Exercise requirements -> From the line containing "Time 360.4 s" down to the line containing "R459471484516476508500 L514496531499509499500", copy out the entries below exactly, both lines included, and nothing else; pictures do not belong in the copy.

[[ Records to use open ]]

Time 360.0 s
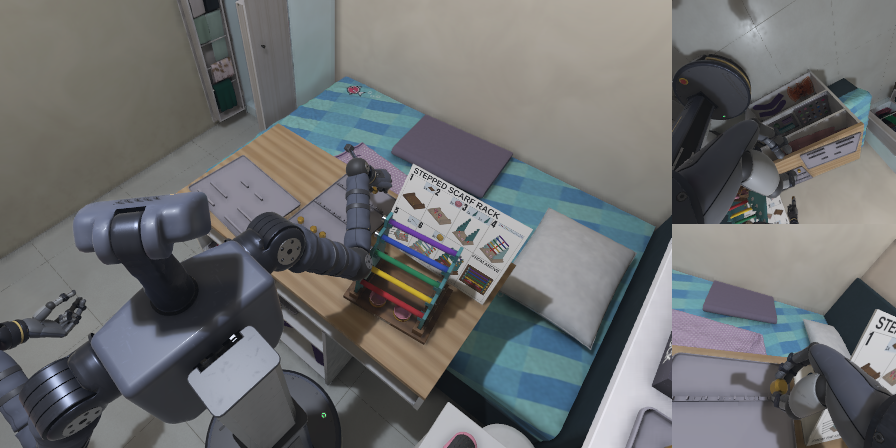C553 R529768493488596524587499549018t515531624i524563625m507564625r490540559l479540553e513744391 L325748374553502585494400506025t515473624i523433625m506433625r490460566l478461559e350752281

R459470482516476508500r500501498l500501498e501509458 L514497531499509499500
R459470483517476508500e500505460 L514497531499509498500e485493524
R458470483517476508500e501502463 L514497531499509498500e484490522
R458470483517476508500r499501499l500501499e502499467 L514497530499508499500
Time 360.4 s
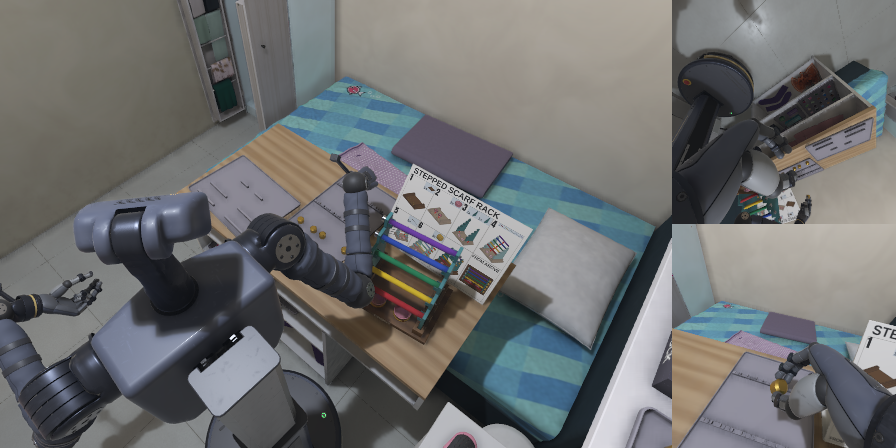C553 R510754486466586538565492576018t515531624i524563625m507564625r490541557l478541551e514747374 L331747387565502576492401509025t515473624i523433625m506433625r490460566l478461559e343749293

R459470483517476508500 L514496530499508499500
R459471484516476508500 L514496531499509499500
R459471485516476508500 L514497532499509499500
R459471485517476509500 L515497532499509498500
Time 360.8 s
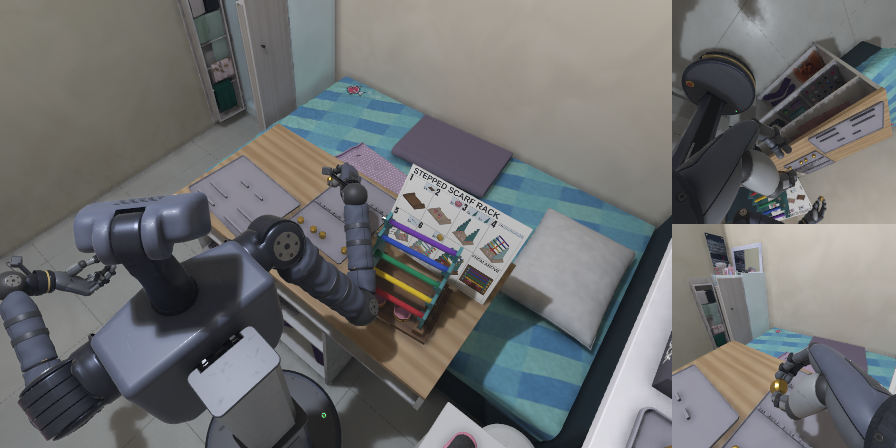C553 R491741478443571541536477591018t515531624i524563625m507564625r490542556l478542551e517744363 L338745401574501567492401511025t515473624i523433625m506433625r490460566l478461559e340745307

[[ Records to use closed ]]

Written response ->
Time 360.4 s
C553 R510754486466586538565492576018t515531624i524563625m507564625r490541557l478541551e514747374 L331747387565502576492401509025t515473624i523433625m506433625r490460566l478461559e343749293

R459470483517476508500 L514496530499508499500
R459471484516476508500 L514496531499509499500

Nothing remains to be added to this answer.